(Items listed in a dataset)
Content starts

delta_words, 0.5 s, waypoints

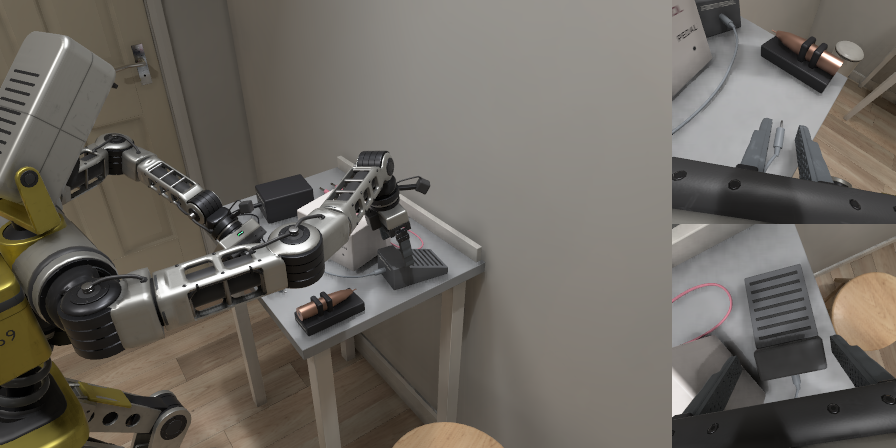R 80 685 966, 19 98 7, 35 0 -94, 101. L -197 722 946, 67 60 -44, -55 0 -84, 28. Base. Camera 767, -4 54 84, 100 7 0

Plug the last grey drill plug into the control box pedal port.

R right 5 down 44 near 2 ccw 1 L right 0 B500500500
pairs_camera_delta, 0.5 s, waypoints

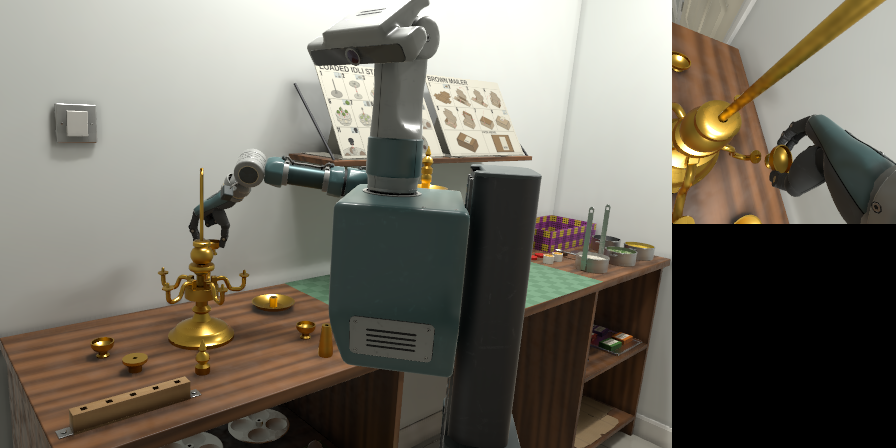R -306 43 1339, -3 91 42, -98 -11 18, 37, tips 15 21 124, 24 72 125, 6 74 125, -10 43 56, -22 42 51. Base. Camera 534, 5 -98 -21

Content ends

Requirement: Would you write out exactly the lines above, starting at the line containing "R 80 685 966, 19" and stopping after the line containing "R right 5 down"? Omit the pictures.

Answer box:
R 80 685 966, 19 98 7, 35 0 -94, 101. L -197 722 946, 67 60 -44, -55 0 -84, 28. Base. Camera 767, -4 54 84, 100 7 0

Plug the last grey drill plug into the control box pedal port.

R right 5 down 44 near 2 ccw 1 L right 0 B500500500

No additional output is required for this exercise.